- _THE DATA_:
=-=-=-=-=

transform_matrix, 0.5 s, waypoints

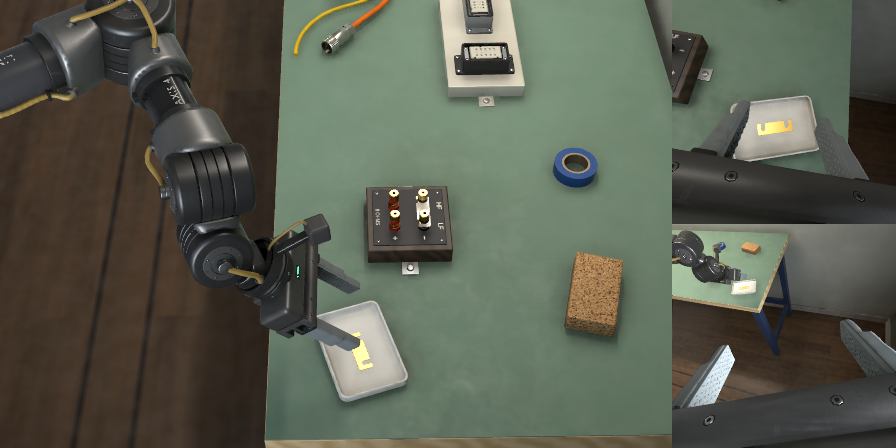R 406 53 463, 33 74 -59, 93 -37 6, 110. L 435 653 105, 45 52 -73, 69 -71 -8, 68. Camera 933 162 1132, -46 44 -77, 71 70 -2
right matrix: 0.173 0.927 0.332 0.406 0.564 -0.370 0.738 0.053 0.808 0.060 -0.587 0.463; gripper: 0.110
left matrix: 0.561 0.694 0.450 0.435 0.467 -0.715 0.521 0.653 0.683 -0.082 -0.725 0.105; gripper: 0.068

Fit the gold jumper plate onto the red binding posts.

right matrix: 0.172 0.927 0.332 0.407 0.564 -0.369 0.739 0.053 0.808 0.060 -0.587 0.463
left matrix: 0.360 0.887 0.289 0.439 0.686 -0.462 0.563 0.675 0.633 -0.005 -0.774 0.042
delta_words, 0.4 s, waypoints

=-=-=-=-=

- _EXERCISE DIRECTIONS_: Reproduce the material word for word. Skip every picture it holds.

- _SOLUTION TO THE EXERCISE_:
transform_matrix, 0.5 s, waypoints

R 406 53 463, 33 74 -59, 93 -37 6, 110. L 435 653 105, 45 52 -73, 69 -71 -8, 68. Camera 933 162 1132, -46 44 -77, 71 70 -2
right matrix: 0.173 0.927 0.332 0.406 0.564 -0.370 0.738 0.053 0.808 0.060 -0.587 0.463; gripper: 0.110
left matrix: 0.561 0.694 0.450 0.435 0.467 -0.715 0.521 0.653 0.683 -0.082 -0.725 0.105; gripper: 0.068

Fit the gold jumper plate onto the red binding posts.

right matrix: 0.172 0.927 0.332 0.407 0.564 -0.369 0.739 0.053 0.808 0.060 -0.587 0.463
left matrix: 0.360 0.887 0.289 0.439 0.686 -0.462 0.563 0.675 0.633 -0.005 -0.774 0.042
delta_words, 0.4 s, waypoints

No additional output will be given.